The rules of Jesus were insane, but like many of the parishioners in my church had told me, perhaps Jesus was simply trying to tell his listeners that no one is, or can be, perfect.


“But should we try, and what does that really mean?” It became the chicken and egg debate, and after broaching the subject countless times, I found myself placated with a bombardment of Christian cliches.  The lord works in mysterious ways, but what Jesus was calling for was reckless.
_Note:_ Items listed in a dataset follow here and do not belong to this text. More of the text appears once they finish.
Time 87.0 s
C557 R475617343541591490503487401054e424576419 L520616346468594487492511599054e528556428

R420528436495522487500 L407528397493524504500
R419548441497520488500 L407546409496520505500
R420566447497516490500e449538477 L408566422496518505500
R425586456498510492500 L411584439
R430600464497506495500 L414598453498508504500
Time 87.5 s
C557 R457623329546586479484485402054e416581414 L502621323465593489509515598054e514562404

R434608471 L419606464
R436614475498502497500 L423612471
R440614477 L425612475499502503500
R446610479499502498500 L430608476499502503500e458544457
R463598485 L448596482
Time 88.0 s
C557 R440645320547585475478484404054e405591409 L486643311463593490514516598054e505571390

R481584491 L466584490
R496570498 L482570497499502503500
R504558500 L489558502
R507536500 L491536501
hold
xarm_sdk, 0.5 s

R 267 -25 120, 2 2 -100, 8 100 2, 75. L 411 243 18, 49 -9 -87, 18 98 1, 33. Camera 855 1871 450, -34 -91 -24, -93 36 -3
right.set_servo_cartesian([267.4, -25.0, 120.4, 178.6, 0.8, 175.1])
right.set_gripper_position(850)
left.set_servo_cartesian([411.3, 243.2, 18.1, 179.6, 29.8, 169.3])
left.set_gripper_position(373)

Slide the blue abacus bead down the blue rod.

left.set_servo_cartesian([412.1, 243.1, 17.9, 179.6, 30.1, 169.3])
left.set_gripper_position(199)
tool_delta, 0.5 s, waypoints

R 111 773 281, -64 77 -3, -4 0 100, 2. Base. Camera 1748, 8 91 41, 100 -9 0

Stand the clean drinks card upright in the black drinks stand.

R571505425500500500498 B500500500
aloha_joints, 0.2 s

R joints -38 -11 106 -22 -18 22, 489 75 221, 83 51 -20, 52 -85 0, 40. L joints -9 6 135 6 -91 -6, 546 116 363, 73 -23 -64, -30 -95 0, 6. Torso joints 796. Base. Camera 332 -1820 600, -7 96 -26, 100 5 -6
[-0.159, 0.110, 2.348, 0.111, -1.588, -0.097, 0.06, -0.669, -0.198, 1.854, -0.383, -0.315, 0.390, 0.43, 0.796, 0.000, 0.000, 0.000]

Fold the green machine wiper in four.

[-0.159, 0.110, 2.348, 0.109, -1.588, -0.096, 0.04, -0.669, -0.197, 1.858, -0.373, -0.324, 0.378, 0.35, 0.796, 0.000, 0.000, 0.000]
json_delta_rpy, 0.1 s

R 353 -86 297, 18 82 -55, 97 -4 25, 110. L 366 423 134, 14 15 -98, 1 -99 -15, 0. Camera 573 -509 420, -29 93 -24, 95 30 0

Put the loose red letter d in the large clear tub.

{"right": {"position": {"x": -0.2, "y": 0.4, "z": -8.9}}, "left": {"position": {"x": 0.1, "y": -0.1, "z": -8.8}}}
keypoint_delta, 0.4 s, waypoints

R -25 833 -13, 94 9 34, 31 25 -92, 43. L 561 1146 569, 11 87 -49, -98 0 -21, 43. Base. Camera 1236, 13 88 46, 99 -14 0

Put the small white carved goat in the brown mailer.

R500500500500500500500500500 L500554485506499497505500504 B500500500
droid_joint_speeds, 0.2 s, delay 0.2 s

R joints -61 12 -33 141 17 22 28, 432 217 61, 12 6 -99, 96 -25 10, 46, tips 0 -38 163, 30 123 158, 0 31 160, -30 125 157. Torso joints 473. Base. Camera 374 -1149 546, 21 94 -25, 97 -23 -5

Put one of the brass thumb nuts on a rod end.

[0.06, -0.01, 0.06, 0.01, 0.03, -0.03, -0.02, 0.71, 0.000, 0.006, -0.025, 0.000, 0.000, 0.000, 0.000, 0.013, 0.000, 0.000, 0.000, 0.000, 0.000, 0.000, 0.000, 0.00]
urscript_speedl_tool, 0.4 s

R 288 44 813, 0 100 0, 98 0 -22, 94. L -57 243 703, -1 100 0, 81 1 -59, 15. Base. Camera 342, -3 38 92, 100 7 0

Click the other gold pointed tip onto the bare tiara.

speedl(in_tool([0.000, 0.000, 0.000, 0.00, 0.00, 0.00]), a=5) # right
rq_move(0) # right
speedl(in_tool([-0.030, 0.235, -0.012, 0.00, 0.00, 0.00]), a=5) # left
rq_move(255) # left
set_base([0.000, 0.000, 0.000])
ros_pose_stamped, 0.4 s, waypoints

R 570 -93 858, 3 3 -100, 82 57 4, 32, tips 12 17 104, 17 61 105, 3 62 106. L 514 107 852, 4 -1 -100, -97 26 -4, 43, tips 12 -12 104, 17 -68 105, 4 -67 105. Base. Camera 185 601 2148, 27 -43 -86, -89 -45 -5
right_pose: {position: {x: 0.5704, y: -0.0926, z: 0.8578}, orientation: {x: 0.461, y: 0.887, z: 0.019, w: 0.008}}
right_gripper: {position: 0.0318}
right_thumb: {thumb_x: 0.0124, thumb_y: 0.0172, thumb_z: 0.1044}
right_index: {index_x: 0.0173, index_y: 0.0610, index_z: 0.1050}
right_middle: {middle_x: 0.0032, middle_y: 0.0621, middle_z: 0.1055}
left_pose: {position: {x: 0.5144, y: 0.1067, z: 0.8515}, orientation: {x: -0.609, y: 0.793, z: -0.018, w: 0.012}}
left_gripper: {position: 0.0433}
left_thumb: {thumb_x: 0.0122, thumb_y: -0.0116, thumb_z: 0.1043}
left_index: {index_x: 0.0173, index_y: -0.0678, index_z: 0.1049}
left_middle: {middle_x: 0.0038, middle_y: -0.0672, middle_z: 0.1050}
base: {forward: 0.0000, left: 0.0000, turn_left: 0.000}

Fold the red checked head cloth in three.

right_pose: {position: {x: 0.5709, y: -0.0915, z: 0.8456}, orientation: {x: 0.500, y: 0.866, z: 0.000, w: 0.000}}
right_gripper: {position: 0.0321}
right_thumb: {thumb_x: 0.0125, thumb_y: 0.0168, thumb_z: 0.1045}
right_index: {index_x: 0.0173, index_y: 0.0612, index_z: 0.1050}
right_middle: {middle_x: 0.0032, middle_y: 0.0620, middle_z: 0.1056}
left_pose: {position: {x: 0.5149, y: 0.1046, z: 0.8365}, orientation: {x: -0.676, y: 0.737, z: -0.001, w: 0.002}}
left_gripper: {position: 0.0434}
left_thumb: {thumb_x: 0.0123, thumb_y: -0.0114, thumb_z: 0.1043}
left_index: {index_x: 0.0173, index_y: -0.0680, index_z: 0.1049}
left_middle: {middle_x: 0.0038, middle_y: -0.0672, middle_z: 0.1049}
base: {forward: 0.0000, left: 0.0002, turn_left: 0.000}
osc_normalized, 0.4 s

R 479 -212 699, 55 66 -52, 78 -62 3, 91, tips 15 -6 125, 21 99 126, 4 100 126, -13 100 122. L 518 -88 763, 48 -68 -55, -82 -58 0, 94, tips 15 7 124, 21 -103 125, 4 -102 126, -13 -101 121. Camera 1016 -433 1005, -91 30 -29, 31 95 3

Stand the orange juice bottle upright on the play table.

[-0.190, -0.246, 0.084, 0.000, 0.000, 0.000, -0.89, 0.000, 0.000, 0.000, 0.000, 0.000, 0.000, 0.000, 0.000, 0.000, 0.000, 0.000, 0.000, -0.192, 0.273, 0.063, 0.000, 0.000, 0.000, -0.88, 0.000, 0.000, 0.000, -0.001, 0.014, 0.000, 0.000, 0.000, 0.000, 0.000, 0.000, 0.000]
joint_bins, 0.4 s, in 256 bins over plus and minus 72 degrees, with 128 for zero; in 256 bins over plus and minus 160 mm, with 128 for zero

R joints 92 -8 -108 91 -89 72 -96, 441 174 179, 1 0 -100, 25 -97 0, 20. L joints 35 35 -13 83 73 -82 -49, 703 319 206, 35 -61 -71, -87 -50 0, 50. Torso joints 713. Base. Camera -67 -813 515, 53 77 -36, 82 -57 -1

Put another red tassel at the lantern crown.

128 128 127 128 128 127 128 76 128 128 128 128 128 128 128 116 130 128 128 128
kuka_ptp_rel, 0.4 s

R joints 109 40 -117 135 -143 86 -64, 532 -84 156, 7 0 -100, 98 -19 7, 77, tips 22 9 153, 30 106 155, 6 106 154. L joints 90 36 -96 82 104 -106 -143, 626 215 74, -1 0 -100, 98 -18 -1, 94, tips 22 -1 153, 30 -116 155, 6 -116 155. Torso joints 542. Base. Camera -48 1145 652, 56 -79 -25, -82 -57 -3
The self condemnation alone was so antithetical to the American way.   


When I was nearly done with Matthew and Jesus killed a fig tree as he passed by, I was confused.  The tree didn’t have any figs.  If it had been fig season, I think I would have gotten the message, but the Messiah smote the tree in the winter.  There were no figs as he was about to enter Jerusalem, but couldn’t he have just miracled one?  If he had the hankering, God knew he had the ability.  Sup with that Jesus?  




I understood the allegory of not knowing when you’re going to be called home, but did Jesus need to kill the tree to make his point?  He was adept at coming up with quick witted parables on the fly, so it seemed to me that he could have taught his disciples a lesson without resorting to a smite, but smote he had.  Why?  Now no one would ever get a fig from that tree, so that didn’t really help feed the hungry--but I dared not judge, at least I tried not to.  The anxiety I felt over my earthbound course loomed, ominous and ultimately damning.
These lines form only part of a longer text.